How rapidly would a manned capsule have to dive to simulate Martian gravity?

Question

This question is inspired by the following comment on Would colonising Antarctica be a good test for colonising Mars? :

This isn't a direct answer, but I think colonising underwater would be a better practice for colonizing Mars. Some problems are reversed in direction (you're trying to keep water out rather than air in), but the challenges are similar: you can't breathe outside and have to take precautions going in and out, reduced sunlight of similar length, isolation both physical and communication-wise (assuming there isn't an undersea cable), and unusual hazards.

Suppose we had a manned capsule that could dive into the depths of the ocean at a controllable rate.
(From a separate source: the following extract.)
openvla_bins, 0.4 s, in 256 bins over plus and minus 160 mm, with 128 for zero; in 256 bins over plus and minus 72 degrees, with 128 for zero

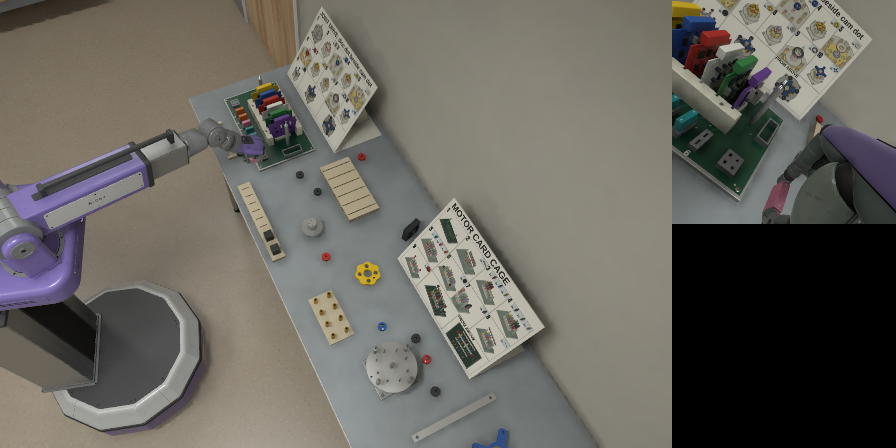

What acceleration would it need to maintain to simulate Martian gravity within the capsule?

If the capsule were diving to the deepest point in the ocean (roughly 7 miles or 11 km), how long would the inhabitants have in the simulated Martian gravity?

Suppose the capsule could also ascend at a controllable rate. If it turned around at the deepest point and ascended, how much additional time would this give in simulated Martian gravity before reaching the surface? I would think it would double the time, but I'm not sure.

Answer 1

Fluid resistance and with pressure and temperature changing viscosity of water would limit such tests to a rather short distance, depending on your acceptable margin of error. Unless you're able to constantly adjust buoyancy / rate of descent, and somehow overcome challenges of eventually hitting terminal velocity of your test apparatus in water.

Without it, and assuming ability to dynamically adjust buoyancy on descent, I get nearly exactly 60 seconds till the depth of 11 km at 6.096 m/s² (Earth sea-level gravity of 9.80665 m/s², minus Mars standard datum gravity of 3.711 m/s²), which is roughly how much of Earth's gravitational acceleration you need to remove to simulate that of Mars. Remember, we're still on Earth (well, slowly descending deeper into it, but 11 km isn't all that much compared to Earth's equatorial radius of ~ 6,378 km), so those 9.80665 m/s² didn't disappear.

Of course, your capsule would reach in 11 kilometers of free fall at Martian gravity over 366 m/s, which is above Mach 1 at mean sea-level Earth's standard atmosphere. So you'd have to employ some heavy drag reducing techniques, say a series of implosions in front of your capsule (on a parabolic trajectory) that would help if fall through it easier. I have no idea how to achieve that and keep capsule's acceleration more or less constant. Perhaps by installing a 11 km deep tube that had water evacuated and you replace it with some less dense (and inert, we don't want implosions at such depth!) gas. At such immense pressure (up to 1,100 atm), it would have to be quite a tube though.

For the ascent part though, you can't really do it. Your capsule's proper acceleration vector is negative to Earth's gravity, so all the forces combined within it don't partially cancel acceleration effect of Earth's gravity out, but add to it.